Melvina caught cold in January. Peter cared for her, worried about her, made soup for her. Peter, she thought, was a fussbudget.
“I told you I have cancer. I’m hardly going to die of a cold.”
But she insisted on returning to the house on Ellis Avenue in any case. On dying in her own old bed if it came to it. Monsignor O’Neill gave her the last sacraments twice. She enjoyed the attention.
As she had predicted, she did not die. And one afternoon, in the grayness of a dark January day, she came downstairs.
Peter had accumulated her mail on a sideboard near the front door. She thought there was an awful lot of it. She picked at the mail like a shopper, considering this and rejecting that.

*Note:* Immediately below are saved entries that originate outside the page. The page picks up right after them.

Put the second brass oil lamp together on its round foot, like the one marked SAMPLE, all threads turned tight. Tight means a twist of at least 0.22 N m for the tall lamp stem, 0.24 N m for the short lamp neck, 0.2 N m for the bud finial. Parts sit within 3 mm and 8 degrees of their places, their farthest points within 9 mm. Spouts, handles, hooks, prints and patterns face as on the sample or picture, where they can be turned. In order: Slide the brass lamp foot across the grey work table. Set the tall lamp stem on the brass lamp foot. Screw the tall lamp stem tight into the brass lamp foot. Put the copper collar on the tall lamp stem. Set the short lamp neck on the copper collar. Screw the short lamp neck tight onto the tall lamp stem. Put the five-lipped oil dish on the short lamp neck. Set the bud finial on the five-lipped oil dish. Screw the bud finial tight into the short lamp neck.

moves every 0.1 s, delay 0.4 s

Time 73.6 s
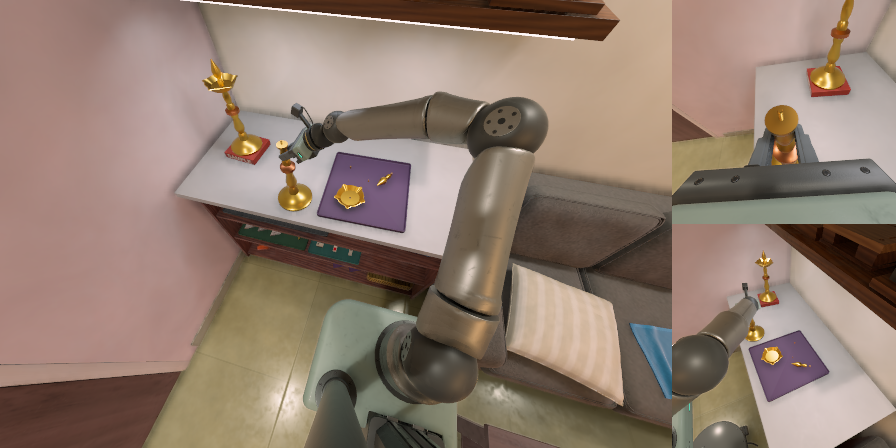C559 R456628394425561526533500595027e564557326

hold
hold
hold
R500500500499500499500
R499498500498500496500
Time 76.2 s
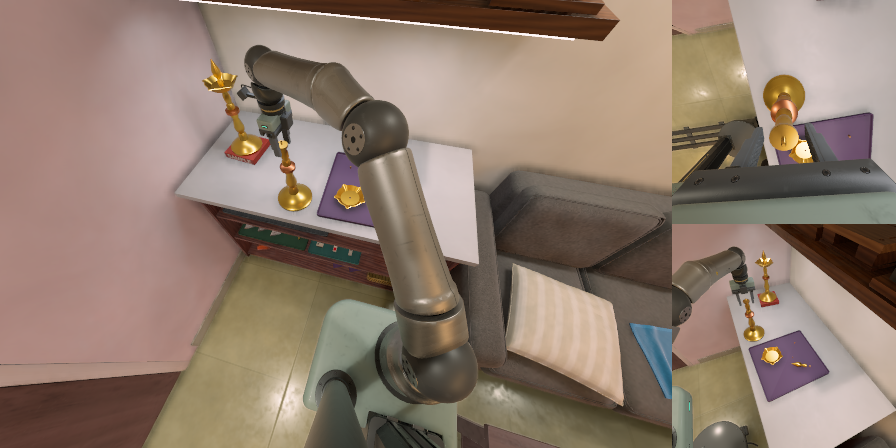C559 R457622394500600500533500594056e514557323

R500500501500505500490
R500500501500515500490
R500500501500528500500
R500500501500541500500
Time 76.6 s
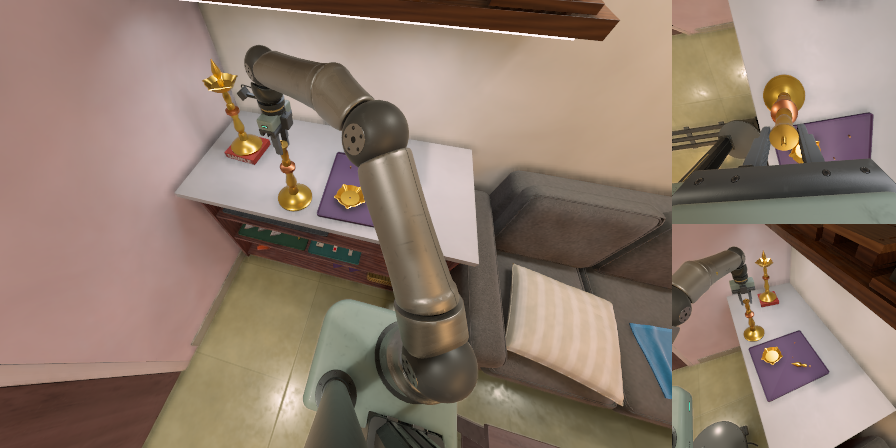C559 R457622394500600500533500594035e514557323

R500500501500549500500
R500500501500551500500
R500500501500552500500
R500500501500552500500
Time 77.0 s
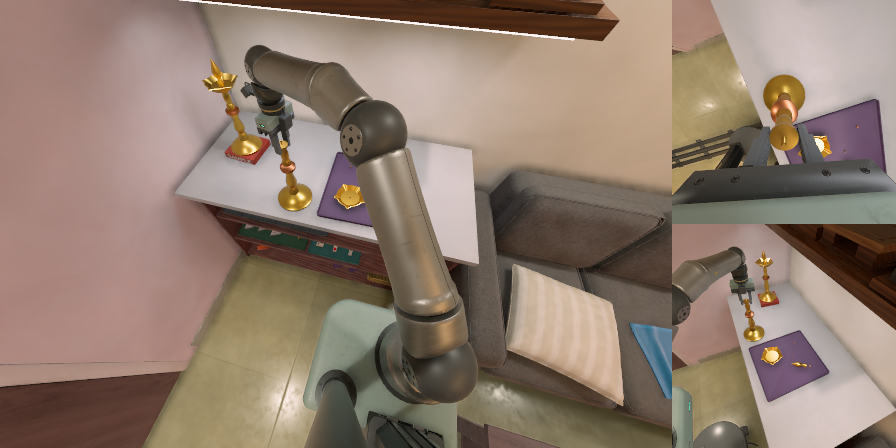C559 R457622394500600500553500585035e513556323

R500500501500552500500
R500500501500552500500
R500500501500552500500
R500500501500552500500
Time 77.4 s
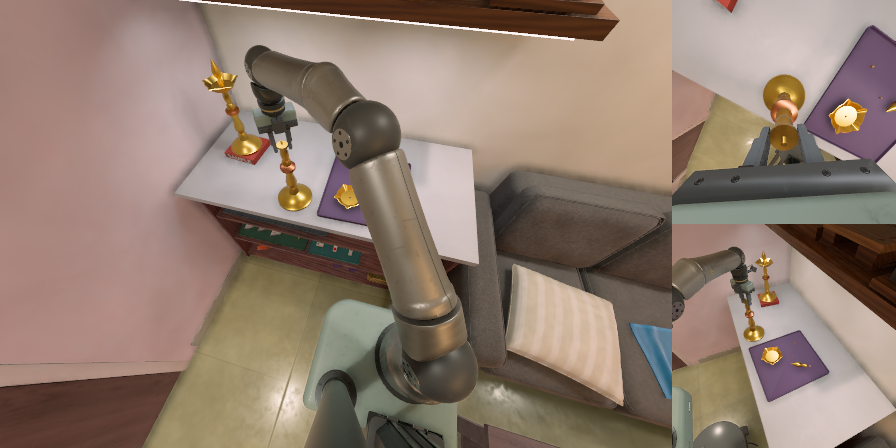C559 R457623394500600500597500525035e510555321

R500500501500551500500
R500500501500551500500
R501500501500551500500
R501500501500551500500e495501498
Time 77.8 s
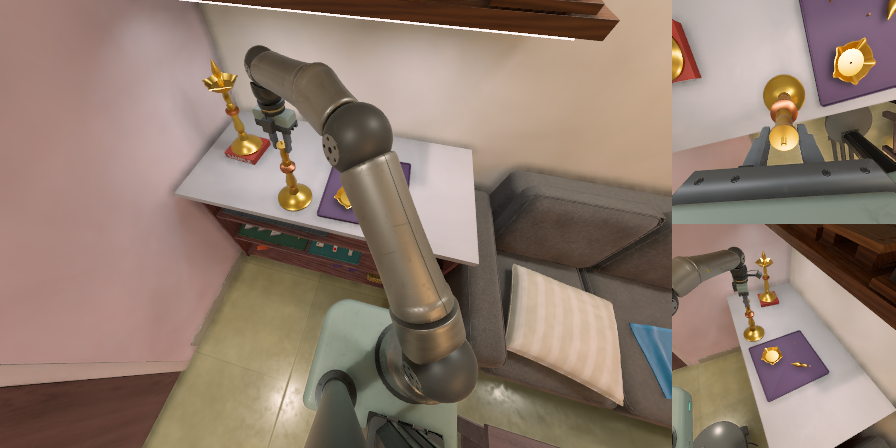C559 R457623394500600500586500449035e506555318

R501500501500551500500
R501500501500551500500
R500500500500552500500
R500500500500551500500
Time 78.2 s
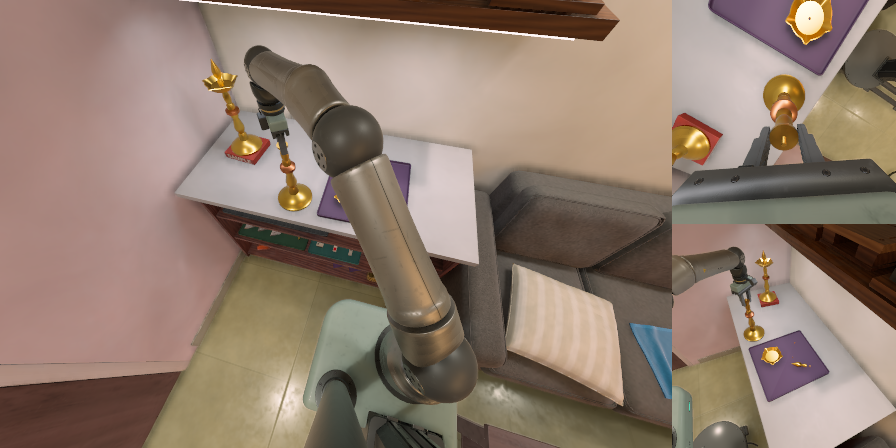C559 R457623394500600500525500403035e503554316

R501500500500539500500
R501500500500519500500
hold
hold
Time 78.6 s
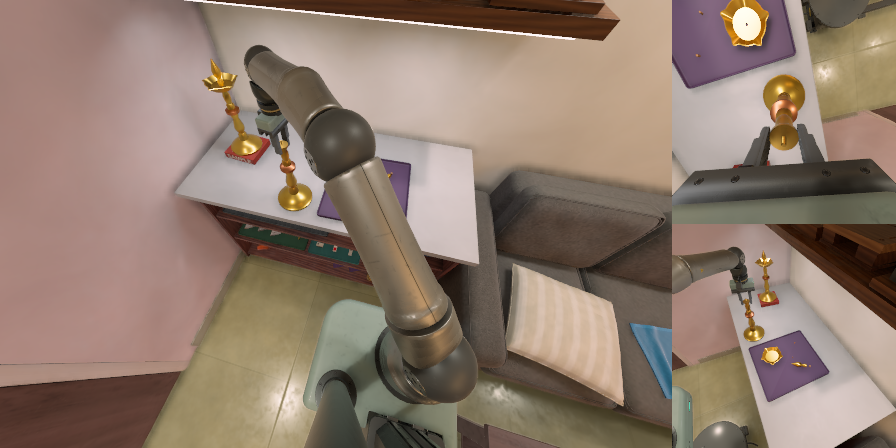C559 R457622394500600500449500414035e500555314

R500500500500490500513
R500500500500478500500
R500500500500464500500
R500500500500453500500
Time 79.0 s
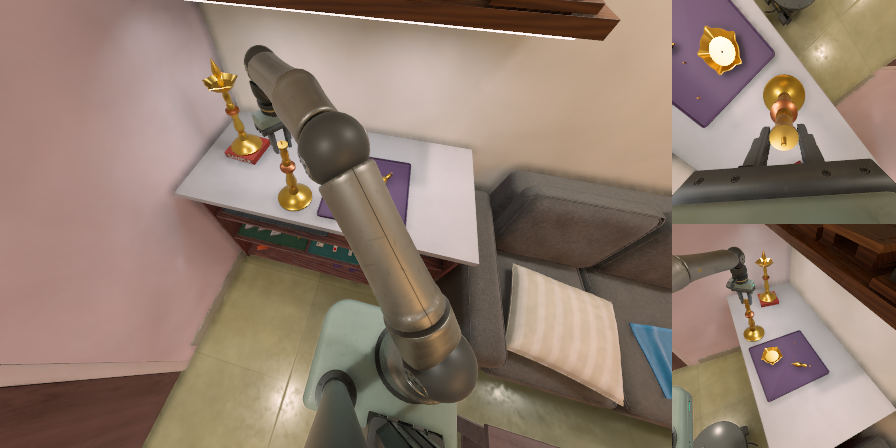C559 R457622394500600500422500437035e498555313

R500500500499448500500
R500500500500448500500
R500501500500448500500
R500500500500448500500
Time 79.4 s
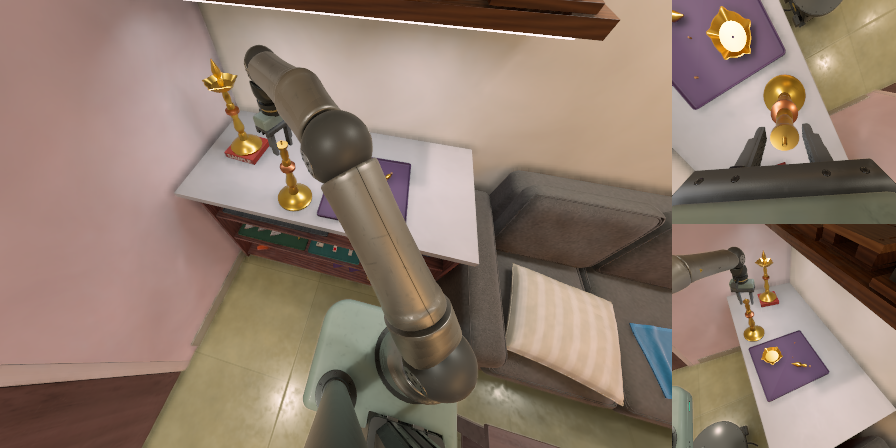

A letter from Florence Callaghan took her interest. She opened it, read it twice. An indomitable old lady was Florence, surrounded by family who scuffed shoes impatiently in her imperious presence and grumbled about her longevity. Florence said in the letter she was as mean as Melvina and intended to die only after Melvina showed the way.
Melvina smiled, put the letter down, decided she would reread it later.
Then she saw the package.
It annoyed her.
She picked it up, shook it, realized she had not ordered anything. It was from Field’s. She’d send it back.
But she opened it. And then it was no good. Her eyes swelled with tears, so sudden and unexpected that she forgot to be stern with herself for crying.
She hadn’t cried like this since she got the letter from a Mr. Hanley at something called the Government Research Bureau of the Department of Agriculture. A letter regretting to inform her that her great-nephew had died in service of his country. And enclosed for her a medal, awarded posthumously.
She let the tears fall and she let her thin, old body shake with sobs for a moment because no one was in the house and no one would see her weakness.
She opened the box because she knew what it was, who it was from. Blue stationery with her name on it. And matching blue envelopes.